I have always noted that the heritability of IQ is by far the best replicated finding in psychology but Plomin shows that other effects of genetics on behaviour are highy replicable too.  Leftists hate all mention of genetics so on that issue, as on many others, they are on the wrong side of history.  And how ironic that is precisely the most well substantiated findings in psychology that are too politically incorrect for general mention.

So why are studies in the genetics of behaviour so robust?  Plomin suggests five sensible reasons but let me give a more impressionist reason:  It is because genetic effects on  behaviour are REAL.  There really is something going on there.  And, as Plomin's other findings show, what is going on is that genetics have a strong and pervasive effect on ALL behaviour.  As Plomin points out, even family environment is not an influence in its own right.  It too is affected by genetics.  I am reminded of something Hans Eysenck said to me around a quarter of a century ago:  "It's ALL genetics".  Already in his time, he had seen how pervasive genetic influences were.
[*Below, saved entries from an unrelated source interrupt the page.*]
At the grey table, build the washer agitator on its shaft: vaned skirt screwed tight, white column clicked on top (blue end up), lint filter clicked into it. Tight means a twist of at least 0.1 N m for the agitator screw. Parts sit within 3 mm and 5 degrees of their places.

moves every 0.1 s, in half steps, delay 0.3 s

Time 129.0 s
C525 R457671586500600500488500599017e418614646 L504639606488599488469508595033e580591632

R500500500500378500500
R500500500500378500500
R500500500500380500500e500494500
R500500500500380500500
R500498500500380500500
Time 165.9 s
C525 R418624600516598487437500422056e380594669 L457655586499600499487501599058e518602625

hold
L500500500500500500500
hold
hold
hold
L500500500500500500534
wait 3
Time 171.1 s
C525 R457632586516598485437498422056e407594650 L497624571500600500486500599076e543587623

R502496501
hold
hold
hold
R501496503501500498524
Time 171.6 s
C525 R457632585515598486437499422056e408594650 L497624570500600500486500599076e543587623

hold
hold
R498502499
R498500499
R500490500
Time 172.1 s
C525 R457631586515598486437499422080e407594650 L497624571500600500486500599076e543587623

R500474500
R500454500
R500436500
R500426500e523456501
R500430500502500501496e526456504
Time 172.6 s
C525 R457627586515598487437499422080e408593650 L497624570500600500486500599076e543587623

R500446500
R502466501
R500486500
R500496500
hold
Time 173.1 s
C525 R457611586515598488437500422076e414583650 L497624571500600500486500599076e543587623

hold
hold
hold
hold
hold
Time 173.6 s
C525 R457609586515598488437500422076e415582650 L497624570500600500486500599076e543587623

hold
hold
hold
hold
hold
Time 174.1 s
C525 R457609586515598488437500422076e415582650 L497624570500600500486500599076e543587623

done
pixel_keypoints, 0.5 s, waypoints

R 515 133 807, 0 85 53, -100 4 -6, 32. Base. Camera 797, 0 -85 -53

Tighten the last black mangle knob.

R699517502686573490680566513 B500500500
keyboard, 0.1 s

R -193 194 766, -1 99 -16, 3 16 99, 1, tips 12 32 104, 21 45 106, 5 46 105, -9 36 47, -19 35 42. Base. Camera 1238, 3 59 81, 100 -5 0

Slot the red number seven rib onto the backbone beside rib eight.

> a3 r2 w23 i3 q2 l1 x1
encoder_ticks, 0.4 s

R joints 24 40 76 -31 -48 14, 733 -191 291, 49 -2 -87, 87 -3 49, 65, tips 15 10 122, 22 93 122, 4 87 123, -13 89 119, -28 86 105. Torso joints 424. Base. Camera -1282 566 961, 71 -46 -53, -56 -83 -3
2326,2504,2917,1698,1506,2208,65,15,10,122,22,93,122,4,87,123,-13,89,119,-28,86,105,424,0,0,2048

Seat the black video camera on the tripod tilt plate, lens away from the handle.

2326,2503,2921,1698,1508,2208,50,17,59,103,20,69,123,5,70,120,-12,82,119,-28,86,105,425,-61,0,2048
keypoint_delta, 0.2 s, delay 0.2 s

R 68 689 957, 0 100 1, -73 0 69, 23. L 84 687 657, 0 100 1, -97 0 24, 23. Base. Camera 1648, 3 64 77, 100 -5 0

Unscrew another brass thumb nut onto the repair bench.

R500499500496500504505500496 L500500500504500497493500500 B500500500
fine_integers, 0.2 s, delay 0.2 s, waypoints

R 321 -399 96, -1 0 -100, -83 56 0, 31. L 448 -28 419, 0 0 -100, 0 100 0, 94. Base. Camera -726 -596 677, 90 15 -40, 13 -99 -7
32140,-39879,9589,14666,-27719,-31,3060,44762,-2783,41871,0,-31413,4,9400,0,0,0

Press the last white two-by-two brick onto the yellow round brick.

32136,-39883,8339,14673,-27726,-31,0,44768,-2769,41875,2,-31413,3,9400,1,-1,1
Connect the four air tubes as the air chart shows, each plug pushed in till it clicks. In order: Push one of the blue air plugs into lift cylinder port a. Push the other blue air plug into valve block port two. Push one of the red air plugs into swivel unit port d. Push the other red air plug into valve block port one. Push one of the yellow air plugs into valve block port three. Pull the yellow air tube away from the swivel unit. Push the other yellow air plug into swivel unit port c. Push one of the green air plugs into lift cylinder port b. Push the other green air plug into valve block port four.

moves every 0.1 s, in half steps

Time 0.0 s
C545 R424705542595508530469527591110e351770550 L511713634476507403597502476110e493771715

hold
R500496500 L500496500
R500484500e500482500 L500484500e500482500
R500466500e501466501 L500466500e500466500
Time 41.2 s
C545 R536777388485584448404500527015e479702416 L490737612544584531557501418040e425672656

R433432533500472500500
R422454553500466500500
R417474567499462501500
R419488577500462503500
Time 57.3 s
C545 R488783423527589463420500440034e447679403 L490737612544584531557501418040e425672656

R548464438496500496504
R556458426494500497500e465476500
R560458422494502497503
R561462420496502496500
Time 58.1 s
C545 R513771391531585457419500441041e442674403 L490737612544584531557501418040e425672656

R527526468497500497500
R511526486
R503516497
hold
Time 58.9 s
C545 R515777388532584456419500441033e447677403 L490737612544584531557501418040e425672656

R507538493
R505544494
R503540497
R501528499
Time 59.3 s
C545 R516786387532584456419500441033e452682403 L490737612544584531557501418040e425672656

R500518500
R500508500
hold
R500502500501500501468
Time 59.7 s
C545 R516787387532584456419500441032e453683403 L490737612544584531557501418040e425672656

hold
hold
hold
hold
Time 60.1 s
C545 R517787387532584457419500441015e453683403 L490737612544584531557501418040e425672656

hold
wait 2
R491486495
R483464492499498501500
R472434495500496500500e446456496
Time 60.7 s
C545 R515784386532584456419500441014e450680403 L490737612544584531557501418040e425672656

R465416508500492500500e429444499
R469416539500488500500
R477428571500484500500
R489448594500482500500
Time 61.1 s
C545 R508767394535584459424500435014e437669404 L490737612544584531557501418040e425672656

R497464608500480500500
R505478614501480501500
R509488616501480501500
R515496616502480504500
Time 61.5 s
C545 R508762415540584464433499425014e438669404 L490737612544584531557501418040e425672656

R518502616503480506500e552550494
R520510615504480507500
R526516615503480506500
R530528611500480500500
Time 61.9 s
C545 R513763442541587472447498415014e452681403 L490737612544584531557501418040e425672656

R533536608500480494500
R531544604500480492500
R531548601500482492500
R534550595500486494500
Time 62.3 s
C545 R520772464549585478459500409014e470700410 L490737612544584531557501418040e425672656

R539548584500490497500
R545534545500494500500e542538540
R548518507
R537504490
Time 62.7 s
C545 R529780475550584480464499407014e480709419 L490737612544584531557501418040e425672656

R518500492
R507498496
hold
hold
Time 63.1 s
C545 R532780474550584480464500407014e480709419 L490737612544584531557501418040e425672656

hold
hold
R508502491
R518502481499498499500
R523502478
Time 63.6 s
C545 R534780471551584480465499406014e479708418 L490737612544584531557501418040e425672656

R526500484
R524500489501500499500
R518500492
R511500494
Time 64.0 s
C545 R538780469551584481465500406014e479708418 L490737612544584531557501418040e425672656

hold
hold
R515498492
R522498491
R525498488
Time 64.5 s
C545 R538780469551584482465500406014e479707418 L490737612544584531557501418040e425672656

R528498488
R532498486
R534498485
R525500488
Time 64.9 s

My days as an active psychological researcher are long gone and I read very little in the psychological research literature these days.  I have however kept a watching brief on research on IQ.  So I was well aware of one of Plomin's more surprising findings:  The influence of IQ GROWS as the person grows up.  IQ is only a small influence of behaviour in early childhood but a large influence on the same person's behaviour in adulthood.  The genetic infuence in fact seems to keep growing until about age 30.  That can be seen as rather counterintuitive.  One would think that a small child had ONLY genetic influences to guide his behaviours but as he grew up he would come under all sorts of additional influences on his behaviour.

Plomin explores some possible reasons behind that finding but I think he misses the obvious:  A child is very heavily regulated whilst growing up.  He is pushed in all sorts of directions by parents, teachers and others.  It is only in adulthood that he is reasonably free to "be himself".  And that is exactly what happens.  He throws off most of his environmental influences and behaves in a way that feels good or right to himself.